This thesis consists of a summary and four papers. The first two concerns health care and sickness absence, and the last two pharmaceutical costs and prices. Paper [I] presents an economic federation model which resembles the situation in, for example, Sweden. In the model the state governments provide health care, the federal government provides a sickness benefit and both levels tax labor income. The results show that the states can have either an incentive to under- or over-provide health care. The federal government can, by introducing an intergovernmental transfer, induce the state governments to provide the socially optimal amount of health care. In Paper [II] the effect of aggregated public health care expenditure on absence from work due to sickness or disability was estimated. The analysis was based on data from a panel of the Swedish municipalities for the period 1993-2004. Public health care expenditure was found to have no statistically significant effect on absence and the standard errors were small enough to rule out all but a minimal effect. The result held when separate estimations were conducted for women and men, and for absence due to sickness and disability. The purpose of Paper [III] was to study the effects of the introduction of fixed pharmaceutical budgets for two health centers in Västerbotten, Sweden. Estimation results using propensity score matching methods show that there are no systematic differences for either price or quantity per prescription between health centers using fixed and open-ended budgets.

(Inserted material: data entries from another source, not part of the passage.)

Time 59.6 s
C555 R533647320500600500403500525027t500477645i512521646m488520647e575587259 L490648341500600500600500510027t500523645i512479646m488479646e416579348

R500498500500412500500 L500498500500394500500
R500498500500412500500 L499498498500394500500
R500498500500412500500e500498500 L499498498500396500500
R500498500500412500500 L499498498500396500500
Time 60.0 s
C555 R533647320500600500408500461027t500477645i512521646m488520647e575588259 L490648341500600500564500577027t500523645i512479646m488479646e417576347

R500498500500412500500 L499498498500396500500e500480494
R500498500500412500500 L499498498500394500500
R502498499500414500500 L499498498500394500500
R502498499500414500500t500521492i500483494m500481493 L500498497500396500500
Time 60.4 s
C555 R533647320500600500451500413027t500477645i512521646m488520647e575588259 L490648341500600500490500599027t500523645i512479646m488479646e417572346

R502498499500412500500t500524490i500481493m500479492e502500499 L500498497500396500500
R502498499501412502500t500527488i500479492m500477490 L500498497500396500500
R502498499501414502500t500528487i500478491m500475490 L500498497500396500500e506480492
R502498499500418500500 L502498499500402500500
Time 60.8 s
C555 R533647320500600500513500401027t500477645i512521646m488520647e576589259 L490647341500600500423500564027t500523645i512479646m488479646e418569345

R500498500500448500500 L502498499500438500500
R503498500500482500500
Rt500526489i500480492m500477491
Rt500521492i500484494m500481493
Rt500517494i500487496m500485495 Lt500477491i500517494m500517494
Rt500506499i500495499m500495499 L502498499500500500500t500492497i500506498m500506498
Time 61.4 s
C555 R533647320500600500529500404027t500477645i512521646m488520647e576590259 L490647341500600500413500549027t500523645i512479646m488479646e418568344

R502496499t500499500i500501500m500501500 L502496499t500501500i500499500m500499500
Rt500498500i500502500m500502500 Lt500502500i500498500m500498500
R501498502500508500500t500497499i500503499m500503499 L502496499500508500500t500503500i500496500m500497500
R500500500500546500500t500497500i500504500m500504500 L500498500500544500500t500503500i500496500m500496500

The analysis was based on individual prescription data from the two health centers and a control group both before and after the introduction of fixed budgets. In Paper [IV] the introduction of the Swedish substitution reform in October 2002 was used as a natural experiment to examine the effects of increased consumer information on pharmaceutical prices. Using monthly data on individual pharmaceutical prices, the average reduction of prices due to the reform was estimated to four percent for both brand name and generic pharmaceuticals during the first four years after the reform. The results also show that the price adjustment was not instant.

Suggested Citation

  • Granlund, David, 2007. "Economic Policy in Health Care: Sickness Absence and Pharmaceutical Cost," Umeå Economic Studies 710, Umeå University, Department of Economics.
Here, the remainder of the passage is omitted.